Artificial intelligence (AI) can reduce false-positive findings and potentially eliminate up to 80% of breast ultrasound exams from the radiologist worklist, according to research presented November 29 at the RSNA annual meeting.
A team led by Dr. Linda Moy from New York University trained their own AI model in their study of 45,000 exams, saying that hybrid decision-making models may enhance the performance of breast imagers without the added cost of a second human reader.
"Our AI system detects cancers exceeding that of board-certified radiologists and it may help reduce unnecessary biopsies and perhaps help harness enhance decision-making where there are shortages of radiologists," Moy said.
Ultrasound detects additional cancers when used as a supplemental screening method, but researchers said it has high false-positive rates, leading to unnecessary biopsies.
Moy and colleagues wanted to test the diagnostic accuracy of an AI model they developed, which they said automatically identifies malignant and benign breast lesions without requiring manual annotations from radiologists.

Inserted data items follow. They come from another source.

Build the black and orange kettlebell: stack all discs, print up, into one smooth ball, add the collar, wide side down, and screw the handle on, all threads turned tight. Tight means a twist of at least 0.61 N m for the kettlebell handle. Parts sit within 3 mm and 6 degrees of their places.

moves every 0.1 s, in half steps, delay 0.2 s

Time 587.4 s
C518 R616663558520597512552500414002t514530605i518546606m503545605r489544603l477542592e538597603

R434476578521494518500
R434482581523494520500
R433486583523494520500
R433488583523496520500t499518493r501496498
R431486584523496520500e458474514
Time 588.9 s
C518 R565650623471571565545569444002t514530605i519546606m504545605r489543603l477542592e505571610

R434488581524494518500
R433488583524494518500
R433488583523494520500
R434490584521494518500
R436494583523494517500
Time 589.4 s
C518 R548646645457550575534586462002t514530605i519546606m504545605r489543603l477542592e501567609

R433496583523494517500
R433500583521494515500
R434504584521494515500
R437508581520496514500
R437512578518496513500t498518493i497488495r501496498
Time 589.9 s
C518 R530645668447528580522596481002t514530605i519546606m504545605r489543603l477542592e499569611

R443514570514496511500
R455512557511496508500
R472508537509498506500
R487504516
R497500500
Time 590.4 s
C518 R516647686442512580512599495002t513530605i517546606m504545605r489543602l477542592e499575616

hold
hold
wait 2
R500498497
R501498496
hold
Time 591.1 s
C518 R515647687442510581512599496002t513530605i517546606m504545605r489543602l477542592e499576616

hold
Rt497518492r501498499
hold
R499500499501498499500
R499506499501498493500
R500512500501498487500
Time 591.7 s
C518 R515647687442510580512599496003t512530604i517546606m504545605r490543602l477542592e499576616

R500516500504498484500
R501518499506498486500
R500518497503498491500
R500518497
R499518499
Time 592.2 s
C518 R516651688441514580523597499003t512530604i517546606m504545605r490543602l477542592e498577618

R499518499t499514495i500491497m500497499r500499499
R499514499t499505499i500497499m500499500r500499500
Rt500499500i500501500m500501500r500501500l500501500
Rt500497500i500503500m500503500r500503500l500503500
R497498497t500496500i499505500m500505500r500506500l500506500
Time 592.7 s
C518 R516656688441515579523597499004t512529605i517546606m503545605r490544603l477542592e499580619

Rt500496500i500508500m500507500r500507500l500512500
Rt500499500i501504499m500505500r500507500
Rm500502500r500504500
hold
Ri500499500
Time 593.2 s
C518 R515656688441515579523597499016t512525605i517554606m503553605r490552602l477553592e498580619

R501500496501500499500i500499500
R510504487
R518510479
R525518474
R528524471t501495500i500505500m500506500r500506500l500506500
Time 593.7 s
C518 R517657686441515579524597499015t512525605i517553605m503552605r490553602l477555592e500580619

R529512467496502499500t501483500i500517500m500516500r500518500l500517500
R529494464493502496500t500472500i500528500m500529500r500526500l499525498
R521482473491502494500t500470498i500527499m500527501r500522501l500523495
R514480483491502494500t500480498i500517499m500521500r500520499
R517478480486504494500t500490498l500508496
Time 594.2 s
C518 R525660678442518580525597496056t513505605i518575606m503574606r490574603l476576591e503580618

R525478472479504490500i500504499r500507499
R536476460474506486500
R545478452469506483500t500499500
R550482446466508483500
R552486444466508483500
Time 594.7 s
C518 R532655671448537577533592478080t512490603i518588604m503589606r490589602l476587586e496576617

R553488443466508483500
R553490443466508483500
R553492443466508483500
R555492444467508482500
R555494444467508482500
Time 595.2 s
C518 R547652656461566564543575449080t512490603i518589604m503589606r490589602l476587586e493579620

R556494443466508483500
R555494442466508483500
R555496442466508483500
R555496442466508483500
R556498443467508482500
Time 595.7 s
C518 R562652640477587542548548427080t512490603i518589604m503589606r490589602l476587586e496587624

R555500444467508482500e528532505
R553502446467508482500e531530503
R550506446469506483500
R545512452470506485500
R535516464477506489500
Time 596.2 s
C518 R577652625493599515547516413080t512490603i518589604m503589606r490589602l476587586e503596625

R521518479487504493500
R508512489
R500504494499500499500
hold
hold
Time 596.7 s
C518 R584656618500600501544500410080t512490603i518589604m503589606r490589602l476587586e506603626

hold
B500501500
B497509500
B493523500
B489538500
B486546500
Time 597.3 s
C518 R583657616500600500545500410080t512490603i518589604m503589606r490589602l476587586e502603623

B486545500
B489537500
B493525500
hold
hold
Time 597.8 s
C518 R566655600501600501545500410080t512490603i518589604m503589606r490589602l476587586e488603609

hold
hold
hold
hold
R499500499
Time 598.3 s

The AI system was trained using the university medical system's internal dataset of 288,767 ultrasound exams with 5,442,907 total images acquired from 143,203 patients between 2012 and 2019, including screening and diagnostic exams. Of these, 28,914 were associated with at least one biopsy procedure, 5,593 of which had biopsies yielding malignant findings.
The system was validated through a reader study with 10 board-certified breast radiologists. Each reader reviewed 663 exams that were sampled from the test set.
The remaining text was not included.